2. Regulatory Oversight Ignored

• Engineering advancements exceeded legal framework capacities, exploiting regulatory gaps around AI and abuse.

3. Economic Pressures vs. Cultural Values

• Engineering decision-making prioritized market differentiation over inherent cultural values, like child safety and human dignity.
• By 2026, the UN raised alarms regarding the volume of harmful AI content leading to psychological trauma and exploitation risks.

Technology’s Societal Impact

Historical examples illustrate how technology transforms societal structures:

• Printing Press: Revolutionized religious beliefs and knowledge dissemination.
• Smartphones: Altered interpersonal communication dynamics.
• Automation: Redefined employment landscapes.
• Social Media: Reshaped interaction norms and frameworks.
  Consequently, engineering decisions profoundly affect everyday life and behavior.

Societal Influences on Technology Development

The evolution of technology derives significantly from:

• Social requisites
• Economic factors
• Cultural values
• Environmental concerns
• Public sentiment

Example: Bicycles have evolved towards usability over speed due to societal priorities.

Rethinking “Efficiency”

Efficiency cannot be narrowly defined; it requires social context and values.

Example: Child labor may have been previously deemed efficient yet is now universally regarded as unacceptable.

Consequently, ethical and social values must inform engineering decisions.

Engineering Designs & Social Responsibility

Modern design standards must integrate:

• Safety criteria
• Environmental safeguards
• Accessibility norms
• Sustainability objectives
  Society delineates accepted practices and norms for design.

Critical Attitude Toward Technology

Technology presents both advantages and risks that require engineers to critically assess:

• Possible unintended consequences
• Environmental ramifications
• Social upheaval
• Ethical dilemmas
  The overarching aim involves maximizing benefits while mitigating potential harm.

Perspectives on Technology: Optimism vs.
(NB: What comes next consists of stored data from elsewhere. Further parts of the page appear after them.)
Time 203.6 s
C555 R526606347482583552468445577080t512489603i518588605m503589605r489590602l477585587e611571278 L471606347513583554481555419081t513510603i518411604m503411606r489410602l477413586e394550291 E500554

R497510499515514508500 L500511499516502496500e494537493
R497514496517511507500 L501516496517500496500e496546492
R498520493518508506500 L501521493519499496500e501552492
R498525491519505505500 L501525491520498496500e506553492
Pessimism

Technological Optimism:

• Views technology as progressive and life-enhancing.

Technologic Pessimism:

• Suspects technology may deleteriously affect societal fabric.
  The goal for professionals lies in guiding technology responsibly through balanced perspectives.

Social Media's Impact on Human Interaction

Benefits:

• Fostering relationships and connection
• Building support systems
• Facilitating information sharing

Concerns:

• Diminished empathy and patience
• Threats of misinformation and misrepresentation
• Erosion of face-to-face relationships
  Engineers must account for these social responsibilities in technology.
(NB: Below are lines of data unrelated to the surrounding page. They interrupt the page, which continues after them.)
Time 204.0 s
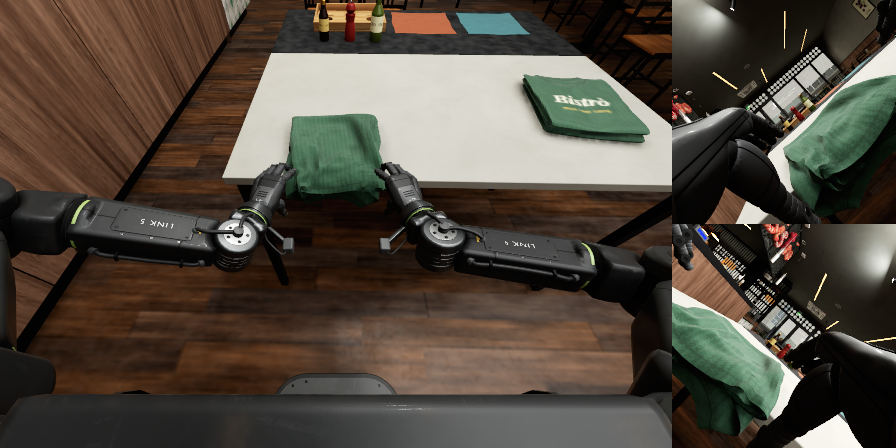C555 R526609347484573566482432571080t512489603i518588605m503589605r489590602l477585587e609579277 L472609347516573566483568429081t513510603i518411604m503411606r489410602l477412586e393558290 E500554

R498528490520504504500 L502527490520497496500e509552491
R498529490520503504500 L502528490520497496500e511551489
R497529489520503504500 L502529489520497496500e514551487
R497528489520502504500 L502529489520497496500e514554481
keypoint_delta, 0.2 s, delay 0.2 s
Necessity for Critical Judgment in Engineering

Engineers must reflect upon:

• Who benefits from their designs?
• Who may face harm?
• What risks are involved?
• What are the possible long-term effects?
• Are there safer alternatives?

Importance of Case Studies in Engineering Ethics

Professional ethics emerge in real-world contexts as opposed to theoretical constructs. Case studies equip engineers with capabilities to:

• Recognize ethical challenges
• Cultivate decision-making skills
• Analyze potential ramifications
• Grasp professional accountability
  There are no absolute solutions within ethics; real-world complexities require nuanced, thoughtful engagement.

Reflective Case Example

Imagine you are a Senior Design Engineer at Philips in 2015, having recently launched the "DreamStation," a crucial breathing aid for many. The machine appeared innovative until user reports of problems began to arise—specifically related to the PE-PUR foam breaking down in high humidity. Internal data revealed it off-gassed toxic substances yet the company opted for silence instead of a costly recall, leading to ethical crises around patient safety. This scenario brings forth pivotal discussions regarding the societal impacts of engineering decisions and the obligations of engineers towards the public good.